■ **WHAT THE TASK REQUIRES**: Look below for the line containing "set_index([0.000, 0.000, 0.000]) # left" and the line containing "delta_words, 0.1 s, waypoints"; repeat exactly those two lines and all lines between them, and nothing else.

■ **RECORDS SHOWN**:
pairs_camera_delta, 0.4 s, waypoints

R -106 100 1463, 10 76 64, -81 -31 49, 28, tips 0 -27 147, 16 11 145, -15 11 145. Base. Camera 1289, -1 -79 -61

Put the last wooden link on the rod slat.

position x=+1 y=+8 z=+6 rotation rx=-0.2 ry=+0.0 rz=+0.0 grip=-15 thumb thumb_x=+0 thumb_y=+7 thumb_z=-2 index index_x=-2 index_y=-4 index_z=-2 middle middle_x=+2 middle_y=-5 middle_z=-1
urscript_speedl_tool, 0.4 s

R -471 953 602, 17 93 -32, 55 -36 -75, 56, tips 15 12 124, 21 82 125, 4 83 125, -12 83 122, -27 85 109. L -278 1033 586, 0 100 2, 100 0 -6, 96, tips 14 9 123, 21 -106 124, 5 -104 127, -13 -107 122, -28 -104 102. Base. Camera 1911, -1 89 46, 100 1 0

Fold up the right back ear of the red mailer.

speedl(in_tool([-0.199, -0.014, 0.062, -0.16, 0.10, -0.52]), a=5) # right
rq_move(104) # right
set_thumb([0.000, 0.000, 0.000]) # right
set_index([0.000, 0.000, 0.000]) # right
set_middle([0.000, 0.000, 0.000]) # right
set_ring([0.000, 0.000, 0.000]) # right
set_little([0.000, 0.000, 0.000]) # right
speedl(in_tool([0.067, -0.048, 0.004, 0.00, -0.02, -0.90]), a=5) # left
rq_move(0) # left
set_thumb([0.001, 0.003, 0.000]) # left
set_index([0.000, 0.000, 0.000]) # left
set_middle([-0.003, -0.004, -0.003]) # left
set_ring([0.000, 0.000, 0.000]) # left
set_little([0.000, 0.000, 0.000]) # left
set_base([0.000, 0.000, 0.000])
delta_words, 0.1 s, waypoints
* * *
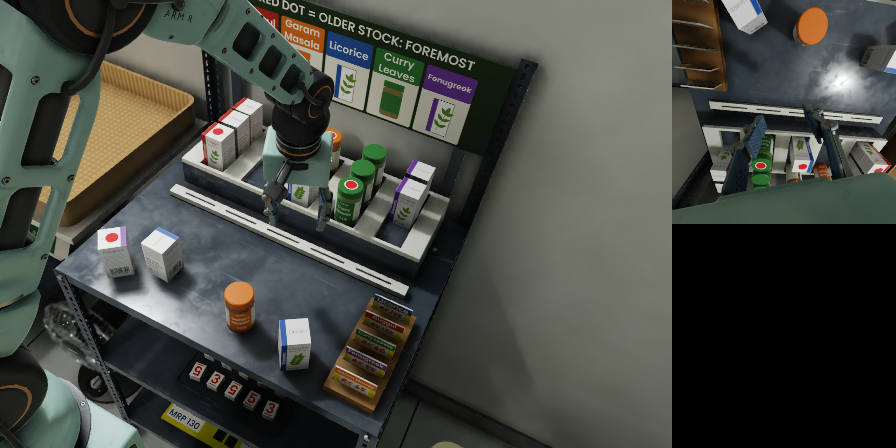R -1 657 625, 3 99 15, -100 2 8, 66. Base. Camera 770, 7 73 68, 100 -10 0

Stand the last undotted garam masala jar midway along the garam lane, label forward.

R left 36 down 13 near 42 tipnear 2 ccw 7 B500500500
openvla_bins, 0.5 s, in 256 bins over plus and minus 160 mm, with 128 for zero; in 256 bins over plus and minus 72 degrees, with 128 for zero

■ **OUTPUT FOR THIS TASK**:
set_index([0.000, 0.000, 0.000]) # left
set_middle([-0.003, -0.004, -0.003]) # left
set_ring([0.000, 0.000, 0.000]) # left
set_little([0.000, 0.000, 0.000]) # left
set_base([0.000, 0.000, 0.000])
delta_words, 0.1 s, waypoints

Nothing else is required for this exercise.